25.4254 · Motion · 2025-09-25
Département de l'intérieur
Attribué à la commission compétente
Wortlaut
Le Conseil fédéral est chargé de présenter un projet de modification de la législation suisse sur la sécurité des jouets afin d’interdire la mise sur le marché, dès 2030, de jouets contenants :
des substances per- et polyfluoroalkylées (PFAS)
des perturbateurs endocriniens tels que le bisphénol A et substances analogues,
ainsi que des parfums allergènes dans les jouets destinés aux enfants de moins de 36 mois ou pouvant être portés à la bouche.
Le Conseil fédéral veillera notamment à ce que :
Les dispositions soient alignées sur la réglementation européenne, afin de garantir la sécurité sanitaire des enfants, de réduire les obstacles techniques au commerce et de favoriser une concurrence loyale avec les fabricants étrangers.
La définition des substances interdites s’appuie sur les connaissances scientifiques les plus récentes, ainsi que sur les listes établies par les agences internationales de sécurité chimique.

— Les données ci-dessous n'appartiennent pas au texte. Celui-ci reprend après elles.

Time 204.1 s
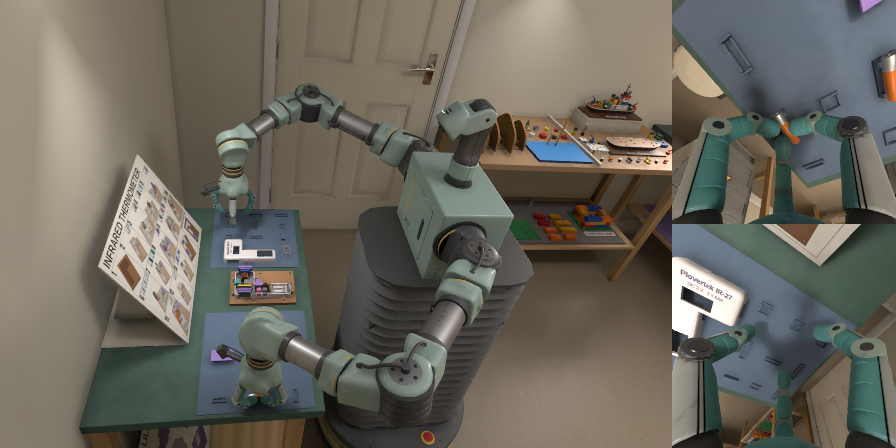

Un délai transitoire raisonnable soit accordé aux fabricants et distributeurs pour adapter leurs procédés et remplacer ces substances.

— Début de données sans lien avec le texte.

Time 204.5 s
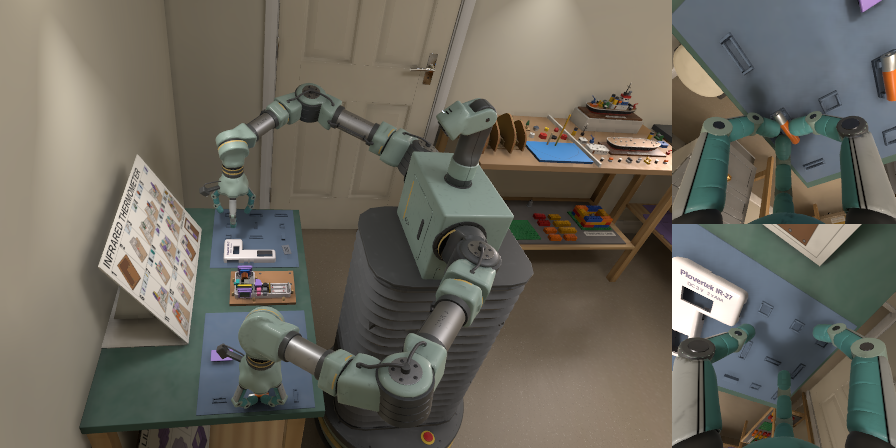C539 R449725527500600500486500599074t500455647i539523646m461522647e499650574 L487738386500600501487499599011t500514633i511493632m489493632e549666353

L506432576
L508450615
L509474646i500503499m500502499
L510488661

Le contrôle du marché (inspection, importations, commerce en ligne) soit renforcé afin d’éviter que des jouets contenant ces produits chimiques dangereux échappent à l’interdiction.
Begründung
Les PFAS s’accumulent dans l’eau, l’air, les aliments et jusque dans le sang des nouveau-nés. On les retrouve notamment dans le cordon ombilical et dans le lait maternel : autrement dit, les enfants y sont exposés avant même leur naissance.

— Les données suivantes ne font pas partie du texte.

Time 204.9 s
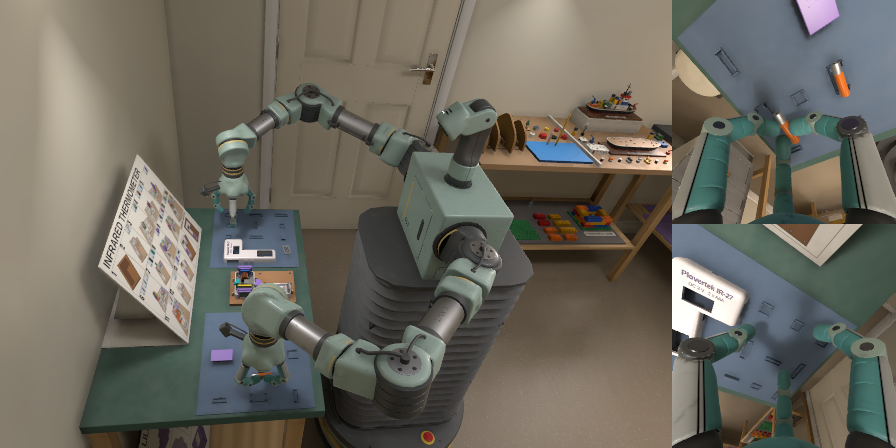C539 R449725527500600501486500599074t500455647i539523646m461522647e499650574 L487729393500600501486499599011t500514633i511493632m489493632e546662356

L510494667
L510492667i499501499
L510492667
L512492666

Les jeunes enfants sont particulièrement vulnérables : leur organisme en développement peut être durablement perturbé par ces substances, même à faibles doses. Les PFAS sont des perturbateurs endocriniens avérés, capables de dérégler la croissance, le développement cérébral et la fertilité future.
Fixer des valeurs limites ne suffit pas : il n’existe pas de seuil sûr pour ces substances. La seule réponse responsable est d’agir à la source, en protégeant en priorité les plus fragiles : les enfants.
L’Union européenne vient de conclure un accord visant à interdire ces substances dans les jouets d’ici 2030, avec un délai transitoire pour l’industrie. La Suisse, qui s’aligne généralement sur les standards européens en matière de sécurité des produits, doit agir de manière proactive pour protéger les enfants et éviter de devenir un marché de rebus pour des produits non conformes aux nouvelles normes européennes.
Antrag des Bundesrates
Adoption
Stellungnahme des Bundesrates
Le Conseil fédéral est aussi d’avis qu’il faut améliorer la sécurité des jouets. Ce domaine est couvert par l'accord de reconnaissance mutuelle (ARM) conclu avec l'Union européenne (UE). L'ARM assure l'équivalence des réglementations. Au sein de l’UE, les exigences en matière de sécurité des jouets font actuellement l’objet d’une révision totale. Le Conseil fédéral prévoit de reprendre rapidement ces nouvelles exigences de l’UE, qui correspondent à celles de la motion, en fixant des délais transitoires correspondants.
Le Conseil fédéral propose d'accepter la motion.